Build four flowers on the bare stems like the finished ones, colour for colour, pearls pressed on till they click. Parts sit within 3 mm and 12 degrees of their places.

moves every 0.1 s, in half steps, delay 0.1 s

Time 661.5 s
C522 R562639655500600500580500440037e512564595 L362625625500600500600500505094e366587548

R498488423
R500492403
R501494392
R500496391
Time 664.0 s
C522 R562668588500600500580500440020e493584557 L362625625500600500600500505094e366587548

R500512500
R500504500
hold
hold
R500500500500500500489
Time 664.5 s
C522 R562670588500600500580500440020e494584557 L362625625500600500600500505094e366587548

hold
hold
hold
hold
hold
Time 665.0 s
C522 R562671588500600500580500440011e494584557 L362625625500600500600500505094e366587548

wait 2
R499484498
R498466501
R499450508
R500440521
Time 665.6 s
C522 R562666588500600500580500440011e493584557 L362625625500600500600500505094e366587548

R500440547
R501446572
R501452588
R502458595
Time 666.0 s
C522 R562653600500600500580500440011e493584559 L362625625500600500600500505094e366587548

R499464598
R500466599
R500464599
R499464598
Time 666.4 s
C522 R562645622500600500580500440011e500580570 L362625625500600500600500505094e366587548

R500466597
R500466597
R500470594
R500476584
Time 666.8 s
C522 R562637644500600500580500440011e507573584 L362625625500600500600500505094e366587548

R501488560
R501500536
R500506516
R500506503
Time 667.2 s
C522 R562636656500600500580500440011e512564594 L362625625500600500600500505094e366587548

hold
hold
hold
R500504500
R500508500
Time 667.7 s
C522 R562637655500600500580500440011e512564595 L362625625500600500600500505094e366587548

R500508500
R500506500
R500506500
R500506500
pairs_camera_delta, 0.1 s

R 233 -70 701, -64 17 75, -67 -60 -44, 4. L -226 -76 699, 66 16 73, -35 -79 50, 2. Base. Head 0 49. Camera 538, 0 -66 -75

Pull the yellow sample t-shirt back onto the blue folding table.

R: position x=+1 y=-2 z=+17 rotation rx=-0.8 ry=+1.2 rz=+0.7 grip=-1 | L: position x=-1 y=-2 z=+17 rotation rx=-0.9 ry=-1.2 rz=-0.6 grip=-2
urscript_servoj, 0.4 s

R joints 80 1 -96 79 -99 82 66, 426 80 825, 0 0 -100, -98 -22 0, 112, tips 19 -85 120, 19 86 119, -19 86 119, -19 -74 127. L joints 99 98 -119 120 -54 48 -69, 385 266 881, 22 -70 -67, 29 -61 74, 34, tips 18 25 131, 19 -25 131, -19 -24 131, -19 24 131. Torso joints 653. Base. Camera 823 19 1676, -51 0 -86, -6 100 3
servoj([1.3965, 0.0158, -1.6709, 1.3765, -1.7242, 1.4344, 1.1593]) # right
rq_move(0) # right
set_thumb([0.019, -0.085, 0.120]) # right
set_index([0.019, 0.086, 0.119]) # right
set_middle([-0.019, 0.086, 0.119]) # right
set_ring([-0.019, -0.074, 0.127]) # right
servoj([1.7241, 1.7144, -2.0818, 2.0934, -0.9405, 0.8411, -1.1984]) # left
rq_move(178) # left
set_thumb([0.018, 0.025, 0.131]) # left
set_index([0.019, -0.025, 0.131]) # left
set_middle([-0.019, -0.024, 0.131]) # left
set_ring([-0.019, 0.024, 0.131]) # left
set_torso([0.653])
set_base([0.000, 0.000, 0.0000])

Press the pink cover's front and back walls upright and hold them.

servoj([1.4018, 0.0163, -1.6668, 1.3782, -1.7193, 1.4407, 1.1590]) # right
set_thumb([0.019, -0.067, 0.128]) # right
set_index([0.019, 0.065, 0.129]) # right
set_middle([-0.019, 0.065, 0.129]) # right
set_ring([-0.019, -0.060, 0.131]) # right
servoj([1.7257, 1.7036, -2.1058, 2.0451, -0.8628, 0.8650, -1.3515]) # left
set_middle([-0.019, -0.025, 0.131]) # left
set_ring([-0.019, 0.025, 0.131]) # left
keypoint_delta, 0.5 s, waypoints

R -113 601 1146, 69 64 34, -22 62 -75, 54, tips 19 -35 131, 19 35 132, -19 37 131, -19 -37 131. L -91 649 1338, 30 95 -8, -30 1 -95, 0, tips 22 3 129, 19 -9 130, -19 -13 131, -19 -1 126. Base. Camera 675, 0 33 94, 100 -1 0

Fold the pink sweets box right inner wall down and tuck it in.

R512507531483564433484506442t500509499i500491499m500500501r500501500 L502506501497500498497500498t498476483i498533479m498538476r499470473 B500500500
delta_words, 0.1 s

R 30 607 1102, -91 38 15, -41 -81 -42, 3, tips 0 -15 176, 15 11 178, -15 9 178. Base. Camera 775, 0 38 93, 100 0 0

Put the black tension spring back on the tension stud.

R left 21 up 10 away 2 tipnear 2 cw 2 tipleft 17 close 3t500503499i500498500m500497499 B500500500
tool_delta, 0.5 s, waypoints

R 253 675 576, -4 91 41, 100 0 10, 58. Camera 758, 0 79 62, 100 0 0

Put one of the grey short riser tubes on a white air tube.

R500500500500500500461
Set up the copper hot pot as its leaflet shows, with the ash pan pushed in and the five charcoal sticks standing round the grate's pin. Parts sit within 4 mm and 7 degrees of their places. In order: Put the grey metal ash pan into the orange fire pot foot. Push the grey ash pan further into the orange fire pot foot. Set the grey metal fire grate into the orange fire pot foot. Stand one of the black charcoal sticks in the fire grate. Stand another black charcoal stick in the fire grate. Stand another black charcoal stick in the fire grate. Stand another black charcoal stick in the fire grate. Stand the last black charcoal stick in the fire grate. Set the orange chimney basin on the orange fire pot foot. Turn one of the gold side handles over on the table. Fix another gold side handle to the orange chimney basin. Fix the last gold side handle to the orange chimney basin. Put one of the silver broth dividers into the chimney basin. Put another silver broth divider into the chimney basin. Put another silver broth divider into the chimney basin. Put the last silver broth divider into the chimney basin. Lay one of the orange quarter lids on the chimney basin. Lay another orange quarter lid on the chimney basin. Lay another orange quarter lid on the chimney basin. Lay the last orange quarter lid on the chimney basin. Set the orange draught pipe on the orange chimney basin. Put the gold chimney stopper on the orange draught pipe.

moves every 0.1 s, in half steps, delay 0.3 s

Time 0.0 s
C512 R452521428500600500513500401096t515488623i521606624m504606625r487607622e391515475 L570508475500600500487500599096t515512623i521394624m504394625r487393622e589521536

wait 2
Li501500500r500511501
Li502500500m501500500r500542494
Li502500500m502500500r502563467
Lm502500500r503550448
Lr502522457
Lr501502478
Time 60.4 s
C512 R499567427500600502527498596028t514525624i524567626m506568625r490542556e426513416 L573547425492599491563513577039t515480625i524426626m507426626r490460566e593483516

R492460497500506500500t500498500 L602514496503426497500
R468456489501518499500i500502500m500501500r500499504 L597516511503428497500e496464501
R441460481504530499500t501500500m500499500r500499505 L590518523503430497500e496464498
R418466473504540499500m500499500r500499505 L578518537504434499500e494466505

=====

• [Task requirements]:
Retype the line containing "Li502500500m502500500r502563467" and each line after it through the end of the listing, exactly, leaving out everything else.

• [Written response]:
Li502500500m502500500r502563467
Lm502500500r503550448
Lr502522457
Lr501502478
Time 60.4 s
C512 R499567427500600502527498596028t514525624i524567626m506568625r490542556e426513416 L573547425492599491563513577039t515480625i524426626m507426626r490460566e593483516

R492460497500506500500t500498500 L602514496503426497500
R468456489501518499500i500502500m500501500r500499504 L597516511503428497500e496464501
R441460481504530499500t501500500m500499500r500499505 L590518523503430497500e496464498
R418466473504540499500m500499500r500499505 L578518537504434499500e494466505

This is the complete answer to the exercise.